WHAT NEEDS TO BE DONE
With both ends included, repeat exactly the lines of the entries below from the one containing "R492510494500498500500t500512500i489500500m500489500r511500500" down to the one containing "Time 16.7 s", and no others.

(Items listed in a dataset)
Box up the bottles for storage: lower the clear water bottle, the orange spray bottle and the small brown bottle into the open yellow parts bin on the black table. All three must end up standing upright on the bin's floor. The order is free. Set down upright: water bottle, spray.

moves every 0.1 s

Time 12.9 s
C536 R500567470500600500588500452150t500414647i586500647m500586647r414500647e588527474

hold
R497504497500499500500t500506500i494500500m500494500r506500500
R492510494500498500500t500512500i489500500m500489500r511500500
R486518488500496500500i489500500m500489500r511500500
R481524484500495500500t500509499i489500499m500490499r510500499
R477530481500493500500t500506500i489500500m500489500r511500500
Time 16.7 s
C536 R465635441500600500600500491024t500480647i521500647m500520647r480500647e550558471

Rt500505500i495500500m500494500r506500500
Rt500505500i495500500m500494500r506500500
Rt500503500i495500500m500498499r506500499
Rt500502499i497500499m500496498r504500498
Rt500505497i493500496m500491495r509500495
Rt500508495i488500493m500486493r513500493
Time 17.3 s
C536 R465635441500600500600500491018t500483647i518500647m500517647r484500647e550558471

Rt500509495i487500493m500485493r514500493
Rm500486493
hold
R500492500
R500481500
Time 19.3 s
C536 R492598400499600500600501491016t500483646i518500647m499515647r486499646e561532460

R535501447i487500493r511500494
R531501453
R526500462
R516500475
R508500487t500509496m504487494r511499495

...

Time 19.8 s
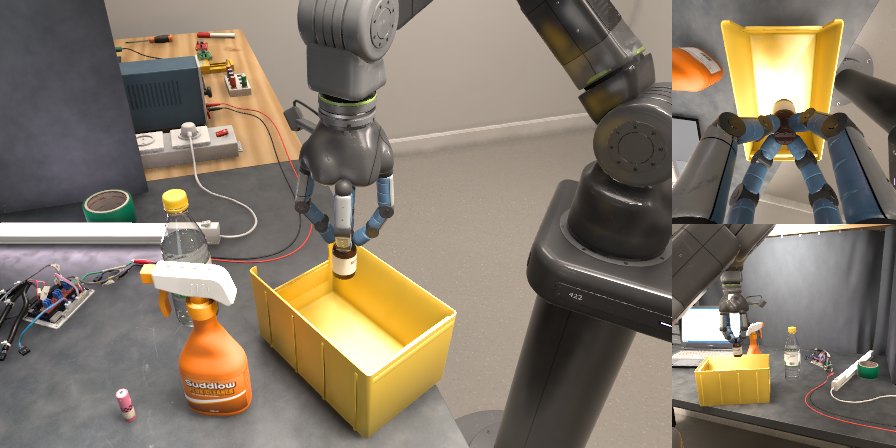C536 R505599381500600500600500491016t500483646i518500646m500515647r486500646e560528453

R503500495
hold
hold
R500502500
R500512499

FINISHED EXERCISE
R492510494500498500500t500512500i489500500m500489500r511500500
R486518488500496500500i489500500m500489500r511500500
R481524484500495500500t500509499i489500499m500490499r510500499
R477530481500493500500t500506500i489500500m500489500r511500500
Time 16.7 s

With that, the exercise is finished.